As for the mechanism of arterial wall injury, bullet wounds prevailed at 53.5%. Fragment wounds and blast injuries were found in 31.6% and 10.9%, respectively. Blunt arterial injury occurred rather rarely (4%). Most injuries to major arteries incurred during combat (64.2%) were accompanied by injuries to the corresponding veins. Arterial injuries were sometimes associated with gunshot-induced bone fractures (42.6%) and with peripheral nerve injuries (16.2%). Injuries to single major veins were found in 0.8% of patients, with the iliac and femoral veins being the most-frequently injured.
Patients with major vascular injuries belonged to a group of severely injured patients. The majority of these who were transported to the medical facilities were either in stable condition (24.1%), in guarded or serious condition (36.4% and 28.3%, respectively), or in extremis (3.1%). Among patients with vascular injuries, only 8.1% were judged to be in satisfactory condition. Severe shock (systolic blood pressure less than 70 mm Hg) was recorded in 42.9% of patients. Massive blood loss and severe associated injuries, specifically blast injuries, were commonly accompanied by impaired consciousness. On admission, 30% of patients had depressed consciousness; and 7% were unconscious, which made early and accurate diagnosis of vascular injuries difficult.
Region-Specific Systems of Care
Over the course of the armed conflict in Afghanistan, the following three-stage medical trauma system was formed: (1) prehospital care (first aid, buddy aid, or combat lifesaver at the scene and emergency medical care as preevacuation preparation); (2) advanced trauma management at forward medical units, including augmented medical stations, medical companies, and separate medical battalions in Bagram ( Fig. 29-1 ), Kunduz, Feizabad, and Gelalabad; and (3) definitive surgical care at the Army Multipurpose Military Hospital in Kabul. Over the years, 60% to 90% of patients were evacuated by helicopter from the combat zone directly to advanced care. During the war in Afghanistan, an evacuation system was established, which allowed transport helicopters to fly without medical personnel (tactical evacuation) or which provided for aeromedical evacuation by special “Bisectrix” helicopters staffed by medical personnel. These evacuations were followed by aeromedical (interhospital) and strategic evacuation by “IL-76 Scalpel” and “AN-26 Spasatel” military medical aircraft. As a result, 90% of the wounded personnel with arterial injuries were transported to a surgeon within 6 hours of injury. Some 61.8% of vascular patients were delivered to the surgeon within the first 3 hours after injury, which allowed for the wide use of vascular reconstructive surgery and a reduction in the primary amputation rate.

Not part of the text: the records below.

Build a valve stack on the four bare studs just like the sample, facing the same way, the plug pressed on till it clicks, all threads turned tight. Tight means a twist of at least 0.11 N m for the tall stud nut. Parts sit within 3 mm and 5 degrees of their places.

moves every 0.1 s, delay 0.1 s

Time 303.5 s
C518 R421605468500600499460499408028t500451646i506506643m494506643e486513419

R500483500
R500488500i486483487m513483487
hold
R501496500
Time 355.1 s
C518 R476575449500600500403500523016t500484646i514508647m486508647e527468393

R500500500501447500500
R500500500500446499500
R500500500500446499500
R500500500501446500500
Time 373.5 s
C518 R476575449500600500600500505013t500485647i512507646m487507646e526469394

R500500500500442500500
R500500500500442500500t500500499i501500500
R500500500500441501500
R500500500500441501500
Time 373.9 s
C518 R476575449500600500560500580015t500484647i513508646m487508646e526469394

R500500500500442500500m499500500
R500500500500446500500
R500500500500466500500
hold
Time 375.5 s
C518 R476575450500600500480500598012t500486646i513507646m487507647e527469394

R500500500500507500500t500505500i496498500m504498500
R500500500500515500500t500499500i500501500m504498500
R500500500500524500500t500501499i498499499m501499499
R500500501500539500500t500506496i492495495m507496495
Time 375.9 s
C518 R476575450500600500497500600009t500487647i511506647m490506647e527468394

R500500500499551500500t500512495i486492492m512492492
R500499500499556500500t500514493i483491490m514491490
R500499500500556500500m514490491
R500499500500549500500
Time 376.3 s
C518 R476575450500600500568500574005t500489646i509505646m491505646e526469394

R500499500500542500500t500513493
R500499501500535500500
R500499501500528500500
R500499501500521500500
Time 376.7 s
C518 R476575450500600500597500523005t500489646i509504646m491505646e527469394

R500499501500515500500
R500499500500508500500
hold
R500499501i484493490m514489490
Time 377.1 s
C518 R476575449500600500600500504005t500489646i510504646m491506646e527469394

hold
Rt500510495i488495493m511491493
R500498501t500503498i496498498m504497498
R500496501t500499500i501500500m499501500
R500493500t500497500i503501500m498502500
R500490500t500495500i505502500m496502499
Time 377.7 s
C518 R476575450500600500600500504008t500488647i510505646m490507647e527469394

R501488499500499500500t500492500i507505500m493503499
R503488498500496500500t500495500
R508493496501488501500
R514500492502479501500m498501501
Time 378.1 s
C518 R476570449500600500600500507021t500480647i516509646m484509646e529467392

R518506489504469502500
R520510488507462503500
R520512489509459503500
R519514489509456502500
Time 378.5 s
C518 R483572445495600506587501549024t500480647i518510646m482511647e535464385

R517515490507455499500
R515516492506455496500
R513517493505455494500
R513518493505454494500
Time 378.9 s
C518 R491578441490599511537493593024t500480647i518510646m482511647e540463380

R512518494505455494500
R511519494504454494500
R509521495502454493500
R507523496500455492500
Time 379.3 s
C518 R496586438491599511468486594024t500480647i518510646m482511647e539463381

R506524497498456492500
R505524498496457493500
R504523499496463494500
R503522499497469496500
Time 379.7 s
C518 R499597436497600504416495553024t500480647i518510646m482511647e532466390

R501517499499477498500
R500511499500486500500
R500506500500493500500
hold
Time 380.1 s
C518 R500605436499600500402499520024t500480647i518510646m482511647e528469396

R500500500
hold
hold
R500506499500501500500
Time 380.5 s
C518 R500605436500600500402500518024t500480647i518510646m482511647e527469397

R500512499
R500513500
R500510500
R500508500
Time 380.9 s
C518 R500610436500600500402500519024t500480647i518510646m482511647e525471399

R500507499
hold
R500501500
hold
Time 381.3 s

Among the medical supplies issued to individual servicemen before combat operations were first-aid kits containing sterile field dressings and rubber tourniquets designated for hemorrhage control. Combat medics were equipped with bags containing 15 to 20 field dressings, 4 to 5 tourniquets, 2 units of crystalloid, and a 3-day supply of drugs. Additional units of crystalloid were carried by combat lifesavers.
During the war, the number of patients with vascular injuries who did not receive prehospital care decreased from 14% to 3.2%. There were numerous improvements in prehospital care, such as in-uniform tourniquet systems, tourniquets with graduated compression, and special needles for percutaneous ligation of the femoral artery. The last tool developed by Nikolai Pirogov was a rarely used method of percutaneous ligation of the major artery in the middle of a thigh in case of a distal arterial injury ( Fig. 29-2 ). This technique consisted of ligation of femoral vessels by pulling a sterile special long curved needle through the muscles between the femur and vascular bundle making a knot over a stick until the arterial flow stopped ( Fig. 29-3 ). Possible venous bleeding from the wound can be controlled by tight bandage. This method of hemorrhage control prolongs warm ischemia time without any serious damage of arterial wall.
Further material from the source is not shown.